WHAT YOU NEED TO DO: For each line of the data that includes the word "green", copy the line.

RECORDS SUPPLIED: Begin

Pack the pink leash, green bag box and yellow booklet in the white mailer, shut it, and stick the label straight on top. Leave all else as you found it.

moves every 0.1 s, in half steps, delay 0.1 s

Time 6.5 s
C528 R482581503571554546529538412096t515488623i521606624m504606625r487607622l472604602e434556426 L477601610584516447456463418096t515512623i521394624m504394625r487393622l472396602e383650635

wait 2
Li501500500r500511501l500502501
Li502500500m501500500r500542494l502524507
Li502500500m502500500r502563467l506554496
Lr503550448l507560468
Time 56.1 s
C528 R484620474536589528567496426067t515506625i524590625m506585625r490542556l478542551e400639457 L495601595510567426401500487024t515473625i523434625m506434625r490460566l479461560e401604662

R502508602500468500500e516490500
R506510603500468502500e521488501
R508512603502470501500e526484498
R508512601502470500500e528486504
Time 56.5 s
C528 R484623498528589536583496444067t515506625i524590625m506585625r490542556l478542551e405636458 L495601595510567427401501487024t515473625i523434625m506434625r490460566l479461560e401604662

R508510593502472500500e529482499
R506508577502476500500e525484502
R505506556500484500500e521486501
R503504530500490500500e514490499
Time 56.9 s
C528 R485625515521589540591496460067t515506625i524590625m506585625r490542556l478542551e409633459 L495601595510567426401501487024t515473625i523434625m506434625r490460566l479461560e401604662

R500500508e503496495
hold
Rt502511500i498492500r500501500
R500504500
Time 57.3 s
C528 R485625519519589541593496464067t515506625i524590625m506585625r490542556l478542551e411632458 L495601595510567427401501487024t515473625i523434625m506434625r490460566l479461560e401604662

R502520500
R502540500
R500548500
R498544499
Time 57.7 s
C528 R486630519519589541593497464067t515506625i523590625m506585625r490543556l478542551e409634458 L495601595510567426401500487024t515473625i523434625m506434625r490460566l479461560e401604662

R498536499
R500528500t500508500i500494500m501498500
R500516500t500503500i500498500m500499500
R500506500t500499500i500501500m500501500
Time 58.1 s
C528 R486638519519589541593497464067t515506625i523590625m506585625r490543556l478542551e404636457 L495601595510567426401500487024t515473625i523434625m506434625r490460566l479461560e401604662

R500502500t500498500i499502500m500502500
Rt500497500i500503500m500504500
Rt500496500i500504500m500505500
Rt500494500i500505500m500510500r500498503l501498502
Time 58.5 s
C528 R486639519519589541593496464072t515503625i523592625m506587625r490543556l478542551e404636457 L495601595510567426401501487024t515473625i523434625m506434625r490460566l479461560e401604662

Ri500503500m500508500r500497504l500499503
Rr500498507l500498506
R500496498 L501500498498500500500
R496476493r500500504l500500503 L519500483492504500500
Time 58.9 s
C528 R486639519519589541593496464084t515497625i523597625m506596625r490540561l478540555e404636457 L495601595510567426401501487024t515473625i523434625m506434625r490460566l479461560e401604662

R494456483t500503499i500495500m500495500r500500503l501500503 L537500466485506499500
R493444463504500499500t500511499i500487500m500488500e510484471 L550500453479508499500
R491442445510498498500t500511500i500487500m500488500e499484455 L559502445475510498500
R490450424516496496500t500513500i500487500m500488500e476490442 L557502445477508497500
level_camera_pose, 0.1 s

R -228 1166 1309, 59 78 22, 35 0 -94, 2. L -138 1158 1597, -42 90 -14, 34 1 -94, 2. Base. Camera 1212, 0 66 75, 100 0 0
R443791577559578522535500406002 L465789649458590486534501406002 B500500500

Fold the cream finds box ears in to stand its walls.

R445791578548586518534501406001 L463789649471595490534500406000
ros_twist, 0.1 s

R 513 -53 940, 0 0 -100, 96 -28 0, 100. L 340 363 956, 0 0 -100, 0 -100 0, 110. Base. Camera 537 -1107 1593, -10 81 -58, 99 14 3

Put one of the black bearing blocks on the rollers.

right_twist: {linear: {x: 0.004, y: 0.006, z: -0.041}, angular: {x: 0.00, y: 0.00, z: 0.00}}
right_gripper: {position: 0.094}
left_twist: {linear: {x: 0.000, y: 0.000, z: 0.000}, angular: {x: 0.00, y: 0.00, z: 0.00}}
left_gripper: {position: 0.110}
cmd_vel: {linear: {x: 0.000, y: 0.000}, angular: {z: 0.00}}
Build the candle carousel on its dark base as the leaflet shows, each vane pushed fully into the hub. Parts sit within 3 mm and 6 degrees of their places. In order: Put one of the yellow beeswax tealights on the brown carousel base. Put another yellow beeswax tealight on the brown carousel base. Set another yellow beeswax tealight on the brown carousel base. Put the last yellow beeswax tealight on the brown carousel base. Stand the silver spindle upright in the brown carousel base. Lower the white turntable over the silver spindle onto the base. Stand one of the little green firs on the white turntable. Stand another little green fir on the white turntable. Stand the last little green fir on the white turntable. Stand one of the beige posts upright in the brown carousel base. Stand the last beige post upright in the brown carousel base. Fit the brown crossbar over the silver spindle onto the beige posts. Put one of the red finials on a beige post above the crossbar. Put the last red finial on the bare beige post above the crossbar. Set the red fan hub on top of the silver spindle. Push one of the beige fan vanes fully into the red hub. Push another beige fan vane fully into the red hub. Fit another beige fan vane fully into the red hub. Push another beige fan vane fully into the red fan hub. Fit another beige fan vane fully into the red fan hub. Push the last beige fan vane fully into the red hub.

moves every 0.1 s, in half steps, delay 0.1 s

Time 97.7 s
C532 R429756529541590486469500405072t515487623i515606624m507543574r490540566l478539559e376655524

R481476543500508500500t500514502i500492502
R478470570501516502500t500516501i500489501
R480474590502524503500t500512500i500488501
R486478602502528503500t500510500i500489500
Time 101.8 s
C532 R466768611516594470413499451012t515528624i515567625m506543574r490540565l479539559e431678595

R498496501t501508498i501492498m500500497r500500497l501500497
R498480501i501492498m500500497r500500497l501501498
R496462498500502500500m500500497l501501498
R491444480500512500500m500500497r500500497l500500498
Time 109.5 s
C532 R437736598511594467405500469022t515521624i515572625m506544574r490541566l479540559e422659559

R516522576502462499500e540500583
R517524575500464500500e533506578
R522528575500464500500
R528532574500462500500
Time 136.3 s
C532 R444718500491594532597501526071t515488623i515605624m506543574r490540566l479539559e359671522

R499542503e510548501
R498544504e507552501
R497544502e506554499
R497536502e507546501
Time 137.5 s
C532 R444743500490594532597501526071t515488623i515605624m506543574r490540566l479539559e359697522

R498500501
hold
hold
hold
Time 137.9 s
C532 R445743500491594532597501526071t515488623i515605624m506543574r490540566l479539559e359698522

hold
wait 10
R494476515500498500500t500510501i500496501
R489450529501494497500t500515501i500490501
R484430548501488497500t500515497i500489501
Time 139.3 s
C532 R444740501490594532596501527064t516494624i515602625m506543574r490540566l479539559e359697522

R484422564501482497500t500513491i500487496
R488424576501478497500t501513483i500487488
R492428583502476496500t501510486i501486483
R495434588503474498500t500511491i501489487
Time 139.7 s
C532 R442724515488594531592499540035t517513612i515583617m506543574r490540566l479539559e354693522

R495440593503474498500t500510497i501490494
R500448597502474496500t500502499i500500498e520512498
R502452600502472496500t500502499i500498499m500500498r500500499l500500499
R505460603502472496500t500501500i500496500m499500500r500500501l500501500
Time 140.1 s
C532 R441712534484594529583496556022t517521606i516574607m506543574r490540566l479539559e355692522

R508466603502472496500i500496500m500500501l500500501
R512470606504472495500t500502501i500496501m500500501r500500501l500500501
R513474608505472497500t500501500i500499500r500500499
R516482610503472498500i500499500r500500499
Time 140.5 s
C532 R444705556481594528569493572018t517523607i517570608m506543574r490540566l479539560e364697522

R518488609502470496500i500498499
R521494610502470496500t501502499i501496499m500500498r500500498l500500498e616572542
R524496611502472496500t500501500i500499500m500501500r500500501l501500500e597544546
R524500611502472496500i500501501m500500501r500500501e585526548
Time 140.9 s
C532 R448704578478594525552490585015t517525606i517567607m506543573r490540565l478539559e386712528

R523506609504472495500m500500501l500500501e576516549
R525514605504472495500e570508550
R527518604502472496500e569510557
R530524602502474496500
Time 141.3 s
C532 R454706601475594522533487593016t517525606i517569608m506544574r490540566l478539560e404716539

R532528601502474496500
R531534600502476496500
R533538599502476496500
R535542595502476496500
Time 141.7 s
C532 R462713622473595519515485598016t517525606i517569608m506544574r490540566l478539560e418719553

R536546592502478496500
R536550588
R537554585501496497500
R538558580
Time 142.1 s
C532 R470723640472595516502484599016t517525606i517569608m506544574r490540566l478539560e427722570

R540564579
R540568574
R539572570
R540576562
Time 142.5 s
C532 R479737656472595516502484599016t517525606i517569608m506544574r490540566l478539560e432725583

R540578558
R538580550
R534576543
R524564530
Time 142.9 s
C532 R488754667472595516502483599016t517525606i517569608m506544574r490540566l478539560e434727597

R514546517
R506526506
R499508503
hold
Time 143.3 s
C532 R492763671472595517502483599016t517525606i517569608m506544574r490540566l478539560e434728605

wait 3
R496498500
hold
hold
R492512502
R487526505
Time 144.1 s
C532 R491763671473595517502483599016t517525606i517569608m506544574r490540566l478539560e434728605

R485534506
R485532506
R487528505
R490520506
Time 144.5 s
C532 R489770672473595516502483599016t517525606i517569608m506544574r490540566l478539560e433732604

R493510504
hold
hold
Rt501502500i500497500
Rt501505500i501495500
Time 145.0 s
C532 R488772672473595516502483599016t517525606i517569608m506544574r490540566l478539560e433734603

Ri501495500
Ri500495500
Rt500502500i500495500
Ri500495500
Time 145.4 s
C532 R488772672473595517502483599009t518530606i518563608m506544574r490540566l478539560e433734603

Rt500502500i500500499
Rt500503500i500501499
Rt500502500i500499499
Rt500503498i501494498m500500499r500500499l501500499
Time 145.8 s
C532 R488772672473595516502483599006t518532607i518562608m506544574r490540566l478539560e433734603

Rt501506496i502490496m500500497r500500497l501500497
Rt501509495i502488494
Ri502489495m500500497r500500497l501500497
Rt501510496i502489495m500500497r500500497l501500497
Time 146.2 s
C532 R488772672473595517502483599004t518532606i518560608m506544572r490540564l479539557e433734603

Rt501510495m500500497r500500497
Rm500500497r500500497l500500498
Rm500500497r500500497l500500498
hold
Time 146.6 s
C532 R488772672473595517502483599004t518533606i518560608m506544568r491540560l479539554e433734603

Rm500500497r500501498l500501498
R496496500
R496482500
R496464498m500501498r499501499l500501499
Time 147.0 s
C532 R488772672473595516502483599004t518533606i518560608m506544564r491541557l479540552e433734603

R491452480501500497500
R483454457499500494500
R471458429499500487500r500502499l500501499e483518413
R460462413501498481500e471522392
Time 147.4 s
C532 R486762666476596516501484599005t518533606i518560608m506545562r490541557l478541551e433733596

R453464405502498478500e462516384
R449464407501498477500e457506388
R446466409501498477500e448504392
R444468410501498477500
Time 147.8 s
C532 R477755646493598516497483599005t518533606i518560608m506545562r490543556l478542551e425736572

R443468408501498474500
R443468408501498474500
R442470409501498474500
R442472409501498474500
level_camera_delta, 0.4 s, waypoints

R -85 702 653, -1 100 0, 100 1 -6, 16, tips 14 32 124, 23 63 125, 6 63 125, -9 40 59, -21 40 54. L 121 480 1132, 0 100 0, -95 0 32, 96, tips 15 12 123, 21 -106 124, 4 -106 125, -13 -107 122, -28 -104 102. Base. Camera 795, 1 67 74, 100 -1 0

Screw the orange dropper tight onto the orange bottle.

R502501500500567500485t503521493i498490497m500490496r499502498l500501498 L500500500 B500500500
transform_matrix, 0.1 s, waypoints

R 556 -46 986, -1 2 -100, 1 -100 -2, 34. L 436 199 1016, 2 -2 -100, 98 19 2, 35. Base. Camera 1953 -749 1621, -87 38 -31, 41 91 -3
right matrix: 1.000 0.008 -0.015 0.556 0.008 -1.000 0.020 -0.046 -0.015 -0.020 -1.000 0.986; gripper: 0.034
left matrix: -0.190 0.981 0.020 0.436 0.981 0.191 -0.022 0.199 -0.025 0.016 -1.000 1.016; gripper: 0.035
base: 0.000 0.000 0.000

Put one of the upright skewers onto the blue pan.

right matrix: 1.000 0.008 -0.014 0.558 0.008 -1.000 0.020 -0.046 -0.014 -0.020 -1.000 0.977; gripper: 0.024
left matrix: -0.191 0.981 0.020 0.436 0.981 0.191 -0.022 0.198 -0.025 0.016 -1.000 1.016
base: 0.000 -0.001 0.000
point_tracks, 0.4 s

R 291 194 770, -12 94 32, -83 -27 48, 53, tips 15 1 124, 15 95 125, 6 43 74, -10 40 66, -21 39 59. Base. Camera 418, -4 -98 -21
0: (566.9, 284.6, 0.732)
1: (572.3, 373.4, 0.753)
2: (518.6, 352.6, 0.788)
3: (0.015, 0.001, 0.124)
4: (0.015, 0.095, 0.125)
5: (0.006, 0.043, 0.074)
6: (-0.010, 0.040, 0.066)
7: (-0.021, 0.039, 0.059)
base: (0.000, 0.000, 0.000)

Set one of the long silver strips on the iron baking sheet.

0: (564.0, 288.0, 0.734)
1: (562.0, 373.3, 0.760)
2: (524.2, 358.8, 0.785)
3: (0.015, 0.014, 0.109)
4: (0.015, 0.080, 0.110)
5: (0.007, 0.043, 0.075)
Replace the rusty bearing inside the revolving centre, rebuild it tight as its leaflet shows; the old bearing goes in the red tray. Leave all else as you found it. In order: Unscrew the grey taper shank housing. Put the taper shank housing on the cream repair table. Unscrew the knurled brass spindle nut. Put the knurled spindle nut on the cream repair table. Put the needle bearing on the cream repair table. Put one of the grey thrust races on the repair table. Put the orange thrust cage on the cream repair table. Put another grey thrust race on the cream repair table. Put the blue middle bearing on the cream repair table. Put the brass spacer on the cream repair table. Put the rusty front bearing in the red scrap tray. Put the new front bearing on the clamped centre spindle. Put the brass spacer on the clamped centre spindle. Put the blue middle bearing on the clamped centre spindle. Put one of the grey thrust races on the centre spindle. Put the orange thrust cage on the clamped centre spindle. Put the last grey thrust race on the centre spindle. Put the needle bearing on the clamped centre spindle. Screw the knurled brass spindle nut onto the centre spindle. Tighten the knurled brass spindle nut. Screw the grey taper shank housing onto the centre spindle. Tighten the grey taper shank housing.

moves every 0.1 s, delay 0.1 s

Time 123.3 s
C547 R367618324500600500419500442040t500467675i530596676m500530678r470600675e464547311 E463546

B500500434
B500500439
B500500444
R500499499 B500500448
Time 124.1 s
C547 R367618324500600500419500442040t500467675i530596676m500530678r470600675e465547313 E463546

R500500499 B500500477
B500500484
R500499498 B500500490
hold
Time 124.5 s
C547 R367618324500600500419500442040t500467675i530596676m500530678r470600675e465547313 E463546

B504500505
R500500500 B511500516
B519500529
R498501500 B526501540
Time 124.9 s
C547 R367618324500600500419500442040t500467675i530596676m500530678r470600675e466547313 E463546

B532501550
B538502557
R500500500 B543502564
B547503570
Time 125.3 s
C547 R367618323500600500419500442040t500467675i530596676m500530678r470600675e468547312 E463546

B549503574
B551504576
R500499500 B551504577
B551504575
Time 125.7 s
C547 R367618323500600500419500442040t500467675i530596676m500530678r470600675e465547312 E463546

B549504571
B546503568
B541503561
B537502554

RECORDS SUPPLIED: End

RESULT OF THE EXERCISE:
Pack the pink leash, green bag box and yellow booklet in the white mailer, shut it, and stick the label straight on top. Leave all else as you found it.
Build the candle carousel on its dark base as the leaflet shows, each vane pushed fully into the hub. Parts sit within 3 mm and 6 degrees of their places. In order: Put one of the yellow beeswax tealights on the brown carousel base. Put another yellow beeswax tealight on the brown carousel base. Set another yellow beeswax tealight on the brown carousel base. Put the last yellow beeswax tealight on the brown carousel base. Stand the silver spindle upright in the brown carousel base. Lower the white turntable over the silver spindle onto the base. Stand one of the little green firs on the white turntable. Stand another little green fir on the white turntable. Stand the last little green fir on the white turntable. Stand one of the beige posts upright in the brown carousel base. Stand the last beige post upright in the brown carousel base. Fit the brown crossbar over the silver spindle onto the beige posts. Put one of the red finials on a beige post above the crossbar. Put the last red finial on the bare beige post above the crossbar. Set the red fan hub on top of the silver spindle. Push one of the beige fan vanes fully into the red hub. Push another beige fan vane fully into the red hub. Fit another beige fan vane fully into the red hub. Push another beige fan vane fully into the red fan hub. Fit another beige fan vane fully into the red fan hub. Push the last beige fan vane fully into the red hub.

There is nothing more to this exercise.